Intro to Infrastructure as Code

Learn the basics of infrastructure as code with Terraform, a scalable and efficient approach to provisioning and managing infrastructure, covering declarative and imperative methods, configuration files, and more.

Key takeaways
  • Terraform is infrastructure as code, provisioning and managing infrastructure in a repeatable process.
  • The primary advantage is it removes manual time-consuming efforts, increasing scalability.
  • Two main approaches: declarative and imperative, where one defines desired infrastructure, while the other defines a step-by-step plan.
  • Key to infrastructure as code is configuration files and providers like AWS or OpenTofu, and storing the state between local and remote systems.

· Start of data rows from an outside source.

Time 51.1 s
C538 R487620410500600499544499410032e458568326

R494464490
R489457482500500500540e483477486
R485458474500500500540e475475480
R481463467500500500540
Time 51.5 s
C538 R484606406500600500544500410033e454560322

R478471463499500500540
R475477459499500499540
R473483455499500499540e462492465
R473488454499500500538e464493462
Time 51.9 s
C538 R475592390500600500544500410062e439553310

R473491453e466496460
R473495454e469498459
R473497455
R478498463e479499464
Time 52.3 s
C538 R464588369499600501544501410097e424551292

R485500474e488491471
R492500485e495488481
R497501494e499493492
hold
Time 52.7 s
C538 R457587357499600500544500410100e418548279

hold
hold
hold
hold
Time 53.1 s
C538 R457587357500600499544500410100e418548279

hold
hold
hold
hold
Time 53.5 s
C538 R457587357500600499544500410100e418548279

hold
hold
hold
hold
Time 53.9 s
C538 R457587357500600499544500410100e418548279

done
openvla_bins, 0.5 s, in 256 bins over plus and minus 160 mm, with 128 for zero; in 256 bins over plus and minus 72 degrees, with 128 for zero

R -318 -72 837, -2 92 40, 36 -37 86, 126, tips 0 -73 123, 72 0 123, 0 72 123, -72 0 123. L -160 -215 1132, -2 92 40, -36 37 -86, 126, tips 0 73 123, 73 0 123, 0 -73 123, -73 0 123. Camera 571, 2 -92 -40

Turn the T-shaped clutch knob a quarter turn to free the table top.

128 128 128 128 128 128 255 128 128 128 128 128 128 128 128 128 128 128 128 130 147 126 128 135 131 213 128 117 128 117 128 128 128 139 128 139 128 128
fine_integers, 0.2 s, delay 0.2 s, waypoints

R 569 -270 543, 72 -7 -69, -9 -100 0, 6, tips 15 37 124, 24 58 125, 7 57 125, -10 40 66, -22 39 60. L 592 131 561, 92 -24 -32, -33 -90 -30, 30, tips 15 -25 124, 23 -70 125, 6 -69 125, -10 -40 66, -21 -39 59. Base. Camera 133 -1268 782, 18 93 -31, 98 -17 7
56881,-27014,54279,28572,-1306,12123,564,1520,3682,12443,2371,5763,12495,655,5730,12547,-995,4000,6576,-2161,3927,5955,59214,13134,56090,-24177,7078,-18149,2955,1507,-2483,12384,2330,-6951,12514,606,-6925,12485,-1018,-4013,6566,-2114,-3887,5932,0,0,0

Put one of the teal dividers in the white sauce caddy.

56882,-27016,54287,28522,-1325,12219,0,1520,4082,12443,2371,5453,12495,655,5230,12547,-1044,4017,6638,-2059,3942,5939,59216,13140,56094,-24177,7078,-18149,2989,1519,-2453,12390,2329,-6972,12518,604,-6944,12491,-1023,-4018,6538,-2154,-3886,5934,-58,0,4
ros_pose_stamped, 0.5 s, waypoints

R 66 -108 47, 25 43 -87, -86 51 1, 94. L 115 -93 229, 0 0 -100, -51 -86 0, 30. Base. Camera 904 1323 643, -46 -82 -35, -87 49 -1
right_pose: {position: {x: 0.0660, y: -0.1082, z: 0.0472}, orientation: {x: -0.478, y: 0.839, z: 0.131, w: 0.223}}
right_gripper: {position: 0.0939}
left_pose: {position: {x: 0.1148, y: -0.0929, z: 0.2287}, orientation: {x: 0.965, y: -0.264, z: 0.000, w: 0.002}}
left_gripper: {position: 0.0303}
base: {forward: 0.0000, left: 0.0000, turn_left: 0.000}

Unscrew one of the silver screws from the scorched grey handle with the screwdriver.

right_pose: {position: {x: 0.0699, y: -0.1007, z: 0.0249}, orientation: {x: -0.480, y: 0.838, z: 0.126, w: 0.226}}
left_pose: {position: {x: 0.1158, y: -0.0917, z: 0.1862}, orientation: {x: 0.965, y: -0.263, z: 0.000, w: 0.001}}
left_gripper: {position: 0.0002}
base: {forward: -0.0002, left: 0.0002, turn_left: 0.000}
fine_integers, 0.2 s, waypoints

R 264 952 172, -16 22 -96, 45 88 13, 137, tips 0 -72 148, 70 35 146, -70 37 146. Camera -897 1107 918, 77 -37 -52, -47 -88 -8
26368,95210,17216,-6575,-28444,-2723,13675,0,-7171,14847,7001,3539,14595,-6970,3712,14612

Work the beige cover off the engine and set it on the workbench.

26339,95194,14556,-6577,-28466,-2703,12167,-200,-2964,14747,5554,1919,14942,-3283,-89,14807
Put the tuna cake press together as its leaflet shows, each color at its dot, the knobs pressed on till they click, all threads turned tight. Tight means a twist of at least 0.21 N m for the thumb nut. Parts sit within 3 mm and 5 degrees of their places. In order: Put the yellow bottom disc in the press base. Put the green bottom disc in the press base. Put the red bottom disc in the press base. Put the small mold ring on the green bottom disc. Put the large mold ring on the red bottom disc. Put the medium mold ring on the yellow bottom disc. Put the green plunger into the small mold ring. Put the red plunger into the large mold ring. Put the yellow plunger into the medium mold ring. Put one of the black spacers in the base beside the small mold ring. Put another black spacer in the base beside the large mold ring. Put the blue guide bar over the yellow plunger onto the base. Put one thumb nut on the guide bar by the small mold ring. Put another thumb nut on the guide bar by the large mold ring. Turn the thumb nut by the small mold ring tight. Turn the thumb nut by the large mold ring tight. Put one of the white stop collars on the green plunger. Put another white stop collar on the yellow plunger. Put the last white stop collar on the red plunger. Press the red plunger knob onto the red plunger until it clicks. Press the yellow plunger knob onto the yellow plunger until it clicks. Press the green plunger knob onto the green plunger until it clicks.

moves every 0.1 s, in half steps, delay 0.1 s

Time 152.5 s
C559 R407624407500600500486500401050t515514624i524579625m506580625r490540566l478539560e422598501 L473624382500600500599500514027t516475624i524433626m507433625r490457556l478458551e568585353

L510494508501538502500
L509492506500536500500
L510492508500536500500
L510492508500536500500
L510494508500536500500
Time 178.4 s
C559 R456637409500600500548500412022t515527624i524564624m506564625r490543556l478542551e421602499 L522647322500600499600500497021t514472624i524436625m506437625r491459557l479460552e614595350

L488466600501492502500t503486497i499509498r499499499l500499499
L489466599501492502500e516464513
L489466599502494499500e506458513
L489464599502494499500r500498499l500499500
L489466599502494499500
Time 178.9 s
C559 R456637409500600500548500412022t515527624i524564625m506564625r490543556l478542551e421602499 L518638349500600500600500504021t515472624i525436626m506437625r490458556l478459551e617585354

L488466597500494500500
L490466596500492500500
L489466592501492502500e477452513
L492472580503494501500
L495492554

  • Resources are managed with code, files, or network locations.
  • Ansible, on the other hand, handles configuration as a state that needs to be tracked and reverted.
  • For reapplying changes, apply is the tool, as well as providing a comparison plan before deploying.
  • OpenTofu provides a forked version, offering documentation and community involvement.
  • For securing sensitive information, a secure protocol is not suggested in storing credentials directly within code.
  • AWS has extensive resource list of modules that provide support, with community-created and contributed tools.
  • When you update variables, it shows up as resources in plan for updating in the process, whereas creating a resource for local setup is different, displaying resource not found errors, whereas redeploying over remote, is not tracked directly in AWS.
  • Other approaches exist with Pulumi (support for JavaScript, Python) but that has varying support on what languages that support that level.
  • Also, it could go through another tool where infrastructure has configuration and management options (i.e., Terraform on remote setup.